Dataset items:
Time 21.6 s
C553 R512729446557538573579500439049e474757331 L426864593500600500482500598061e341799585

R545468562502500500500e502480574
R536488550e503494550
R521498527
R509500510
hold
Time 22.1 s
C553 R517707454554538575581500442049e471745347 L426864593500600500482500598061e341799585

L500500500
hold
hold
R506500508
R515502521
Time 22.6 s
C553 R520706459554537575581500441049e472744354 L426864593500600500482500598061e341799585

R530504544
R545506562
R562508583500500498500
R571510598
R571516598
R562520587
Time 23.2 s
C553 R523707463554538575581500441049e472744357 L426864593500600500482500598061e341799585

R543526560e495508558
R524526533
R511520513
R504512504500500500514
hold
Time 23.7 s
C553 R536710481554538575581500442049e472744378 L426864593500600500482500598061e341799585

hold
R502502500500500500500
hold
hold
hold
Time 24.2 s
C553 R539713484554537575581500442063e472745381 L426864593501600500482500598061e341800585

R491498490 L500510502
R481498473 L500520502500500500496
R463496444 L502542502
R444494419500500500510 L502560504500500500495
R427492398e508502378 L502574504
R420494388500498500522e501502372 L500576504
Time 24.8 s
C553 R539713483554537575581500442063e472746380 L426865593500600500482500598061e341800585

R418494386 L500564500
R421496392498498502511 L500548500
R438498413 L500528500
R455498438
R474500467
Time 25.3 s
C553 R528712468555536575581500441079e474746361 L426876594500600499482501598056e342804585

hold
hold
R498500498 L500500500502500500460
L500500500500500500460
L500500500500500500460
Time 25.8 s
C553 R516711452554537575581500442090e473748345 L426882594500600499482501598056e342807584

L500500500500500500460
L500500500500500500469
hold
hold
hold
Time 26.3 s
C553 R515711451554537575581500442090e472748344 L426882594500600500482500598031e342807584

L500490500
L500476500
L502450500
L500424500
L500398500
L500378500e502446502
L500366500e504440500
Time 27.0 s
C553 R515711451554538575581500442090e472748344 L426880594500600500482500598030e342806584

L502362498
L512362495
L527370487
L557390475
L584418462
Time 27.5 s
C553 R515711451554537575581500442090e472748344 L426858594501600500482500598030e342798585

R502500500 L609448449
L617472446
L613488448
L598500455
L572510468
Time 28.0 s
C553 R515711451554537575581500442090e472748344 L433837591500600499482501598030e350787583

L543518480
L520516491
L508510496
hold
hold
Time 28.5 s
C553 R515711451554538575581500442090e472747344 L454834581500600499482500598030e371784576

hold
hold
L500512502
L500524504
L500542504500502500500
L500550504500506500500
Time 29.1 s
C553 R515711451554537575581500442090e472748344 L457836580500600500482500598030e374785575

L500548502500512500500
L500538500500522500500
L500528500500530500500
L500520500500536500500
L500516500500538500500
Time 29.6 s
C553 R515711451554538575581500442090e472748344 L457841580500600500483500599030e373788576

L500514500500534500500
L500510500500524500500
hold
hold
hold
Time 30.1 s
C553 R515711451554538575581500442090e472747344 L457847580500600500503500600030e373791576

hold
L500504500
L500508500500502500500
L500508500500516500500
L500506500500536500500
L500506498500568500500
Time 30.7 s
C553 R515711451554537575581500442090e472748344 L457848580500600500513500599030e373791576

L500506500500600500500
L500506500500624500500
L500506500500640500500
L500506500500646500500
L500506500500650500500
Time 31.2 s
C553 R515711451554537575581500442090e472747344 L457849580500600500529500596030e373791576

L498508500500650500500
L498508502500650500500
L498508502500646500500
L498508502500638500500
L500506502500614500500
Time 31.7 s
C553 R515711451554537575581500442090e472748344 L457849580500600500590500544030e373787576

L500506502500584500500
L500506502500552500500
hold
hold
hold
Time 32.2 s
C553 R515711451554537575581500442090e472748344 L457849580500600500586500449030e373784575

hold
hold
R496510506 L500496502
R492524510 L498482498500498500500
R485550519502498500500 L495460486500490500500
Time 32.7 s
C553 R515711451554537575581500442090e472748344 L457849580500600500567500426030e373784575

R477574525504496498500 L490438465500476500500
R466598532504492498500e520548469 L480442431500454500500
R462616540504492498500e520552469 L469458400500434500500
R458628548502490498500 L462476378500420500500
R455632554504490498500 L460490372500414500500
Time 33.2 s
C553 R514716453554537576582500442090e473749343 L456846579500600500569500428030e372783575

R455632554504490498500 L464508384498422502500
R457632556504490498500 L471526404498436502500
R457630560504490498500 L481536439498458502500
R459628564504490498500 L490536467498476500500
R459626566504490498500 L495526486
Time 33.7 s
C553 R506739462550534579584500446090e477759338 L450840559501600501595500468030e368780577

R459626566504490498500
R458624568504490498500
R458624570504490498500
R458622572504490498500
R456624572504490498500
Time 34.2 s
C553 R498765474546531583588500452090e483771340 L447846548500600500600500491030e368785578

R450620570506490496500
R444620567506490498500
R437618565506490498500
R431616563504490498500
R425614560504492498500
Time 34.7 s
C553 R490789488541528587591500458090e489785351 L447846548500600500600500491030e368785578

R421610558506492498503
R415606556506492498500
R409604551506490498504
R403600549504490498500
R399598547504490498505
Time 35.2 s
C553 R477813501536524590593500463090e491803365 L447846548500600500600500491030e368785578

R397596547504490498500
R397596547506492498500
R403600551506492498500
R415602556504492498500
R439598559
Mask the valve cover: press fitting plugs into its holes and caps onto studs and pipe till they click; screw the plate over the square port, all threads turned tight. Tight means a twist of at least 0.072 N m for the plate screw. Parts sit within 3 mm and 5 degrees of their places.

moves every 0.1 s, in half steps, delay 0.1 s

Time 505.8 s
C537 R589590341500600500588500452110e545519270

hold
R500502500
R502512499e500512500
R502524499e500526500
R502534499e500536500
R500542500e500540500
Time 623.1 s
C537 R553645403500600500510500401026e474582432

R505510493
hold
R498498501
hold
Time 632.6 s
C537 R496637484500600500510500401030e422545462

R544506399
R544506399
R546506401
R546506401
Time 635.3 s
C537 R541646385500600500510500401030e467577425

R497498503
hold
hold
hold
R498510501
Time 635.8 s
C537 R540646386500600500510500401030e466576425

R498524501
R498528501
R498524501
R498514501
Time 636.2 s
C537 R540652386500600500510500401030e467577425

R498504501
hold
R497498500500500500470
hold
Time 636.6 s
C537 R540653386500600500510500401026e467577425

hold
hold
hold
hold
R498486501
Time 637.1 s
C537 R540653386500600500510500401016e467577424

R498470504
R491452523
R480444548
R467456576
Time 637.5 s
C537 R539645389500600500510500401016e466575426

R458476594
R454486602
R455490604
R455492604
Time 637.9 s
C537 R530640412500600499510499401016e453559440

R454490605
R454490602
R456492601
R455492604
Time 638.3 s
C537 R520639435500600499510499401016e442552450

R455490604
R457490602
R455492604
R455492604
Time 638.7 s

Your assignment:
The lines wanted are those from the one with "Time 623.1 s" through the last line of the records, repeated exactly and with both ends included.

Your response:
Time 623.1 s
C537 R553645403500600500510500401026e474582432

R505510493
hold
R498498501
hold
Time 632.6 s
C537 R496637484500600500510500401030e422545462

R544506399
R544506399
R546506401
R546506401
Time 635.3 s
C537 R541646385500600500510500401030e467577425

R497498503
hold
hold
hold
R498510501
Time 635.8 s
C537 R540646386500600500510500401030e466576425

R498524501
R498528501
R498524501
R498514501
Time 636.2 s
C537 R540652386500600500510500401030e467577425

R498504501
hold
R497498500500500500470
hold
Time 636.6 s
C537 R540653386500600500510500401026e467577425

hold
hold
hold
hold
R498486501
Time 637.1 s
C537 R540653386500600500510500401016e467577424

R498470504
R491452523
R480444548
R467456576
Time 637.5 s
C537 R539645389500600500510500401016e466575426

R458476594
R454486602
R455490604
R455492604
Time 637.9 s
C537 R530640412500600499510499401016e453559440

R454490605
R454490602
R456492601
R455492604
Time 638.3 s
C537 R520639435500600499510499401016e442552450

R455490604
R457490602
R455492604
R455492604
Time 638.7 s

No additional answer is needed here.